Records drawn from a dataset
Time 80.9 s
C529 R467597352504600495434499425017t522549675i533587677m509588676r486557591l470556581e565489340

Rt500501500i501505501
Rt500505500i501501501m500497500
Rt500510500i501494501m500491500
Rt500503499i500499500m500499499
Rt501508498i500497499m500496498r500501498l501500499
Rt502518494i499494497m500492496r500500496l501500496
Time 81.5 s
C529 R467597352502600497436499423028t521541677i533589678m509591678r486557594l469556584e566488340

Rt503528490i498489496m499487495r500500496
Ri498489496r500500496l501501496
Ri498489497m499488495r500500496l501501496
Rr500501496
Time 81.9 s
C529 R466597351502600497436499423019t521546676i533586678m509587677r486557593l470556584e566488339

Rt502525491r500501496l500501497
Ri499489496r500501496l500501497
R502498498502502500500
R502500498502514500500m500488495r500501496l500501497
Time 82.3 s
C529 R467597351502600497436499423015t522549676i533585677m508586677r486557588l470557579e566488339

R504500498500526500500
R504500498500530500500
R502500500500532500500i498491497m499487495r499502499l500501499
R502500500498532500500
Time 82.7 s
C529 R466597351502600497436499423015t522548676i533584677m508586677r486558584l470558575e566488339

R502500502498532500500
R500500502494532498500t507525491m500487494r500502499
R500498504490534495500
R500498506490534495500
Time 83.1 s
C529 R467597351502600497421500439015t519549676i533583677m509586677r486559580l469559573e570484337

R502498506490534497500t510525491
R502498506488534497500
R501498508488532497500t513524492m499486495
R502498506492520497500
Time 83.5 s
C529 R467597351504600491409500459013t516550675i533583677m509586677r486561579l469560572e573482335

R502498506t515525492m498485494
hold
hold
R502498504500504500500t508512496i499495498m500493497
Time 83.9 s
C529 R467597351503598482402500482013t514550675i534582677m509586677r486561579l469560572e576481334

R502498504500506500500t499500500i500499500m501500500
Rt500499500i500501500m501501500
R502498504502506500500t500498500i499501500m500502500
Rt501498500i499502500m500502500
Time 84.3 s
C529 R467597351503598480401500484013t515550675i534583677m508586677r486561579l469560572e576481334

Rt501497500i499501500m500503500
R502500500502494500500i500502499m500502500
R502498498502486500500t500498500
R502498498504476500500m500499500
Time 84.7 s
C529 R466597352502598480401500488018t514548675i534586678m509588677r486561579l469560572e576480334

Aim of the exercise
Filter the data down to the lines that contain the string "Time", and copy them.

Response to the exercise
Time 80.9 s
Time 81.5 s
Time 81.9 s
Time 82.3 s
Time 82.7 s
Time 83.1 s
Time 83.5 s
Time 83.9 s
Time 84.3 s
Time 84.7 s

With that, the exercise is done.